I have tried changing the probe scheme to http and https and its not making any difference.

      probes:
      - type: liveness
        initialDelaySeconds: 10
        httpGet:
          path: "/health"
          scheme: "HTTP"
          port: 8080
      - type: readiness
        initialDelaySeconds: 10
        httpGet:
          path: "/health"
          scheme: "HTTP"
          port: 8080

My app is a simple aspnet core razor pages app. The container logs show

[06:54:00 INF] Now listening on: http://[::]:8080

My dockerfile has the standard template.

FROM mcr.microsoft.com/dotnet/aspnet:8.0 AS base
USER $APP_UID
WORKDIR /app
EXPOSE 8080
EXPOSE 8081 

Though its my understand EXPOSE doesn't really do anything.

[v-vish]

@chinwobble I have successfully reproduced the issue by updating a container app using Nginx in the East US region, and the update was completed with zero downtime. To monitor the service status during the update, I used the watch and wget tools.

Could you try deploying a new container using the same setup but with a different image, such as Nginx, and provide an update on the results?

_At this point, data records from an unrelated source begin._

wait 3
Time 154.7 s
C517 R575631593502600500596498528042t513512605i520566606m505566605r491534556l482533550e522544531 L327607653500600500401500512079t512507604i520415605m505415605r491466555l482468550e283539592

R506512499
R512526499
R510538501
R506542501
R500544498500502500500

As for the second issue, could you adjust the period seconds value to something above 30 seconds and test again? Please let me know the outcome after making this change.

[chinwobble]

@chinwobble I have successfully reproduced the issue by updating a container app using Nginx in the East US region, and the update was completed with zero downtime. To monitor the service status during the update, I used the watch and wget tools.

Could you try deploying a new container using the same setup but with a different image, such as Nginx, and provide an update on the results?

As for the second issue, could you adjust the period seconds value to something above 30 seconds and test again? Please let me know the outcome after making this change.

thanks for looking into the issue for me. Was your container app in a custom vnet? I have setup the health probes and I can see the infra is trying to make the health probes but failing.

I will create a brand new app env and see what happens.

[v-vish]

@chinwobble Yes please create a brand new app env and let us know the status.

[microsoft-github-policy-service[bot]]

This issue has been automatically marked as stale because it has been marked as requiring author feedback but has not had any activity for 4 days. It will be closed if no further activity occurs within 3 days of this comment.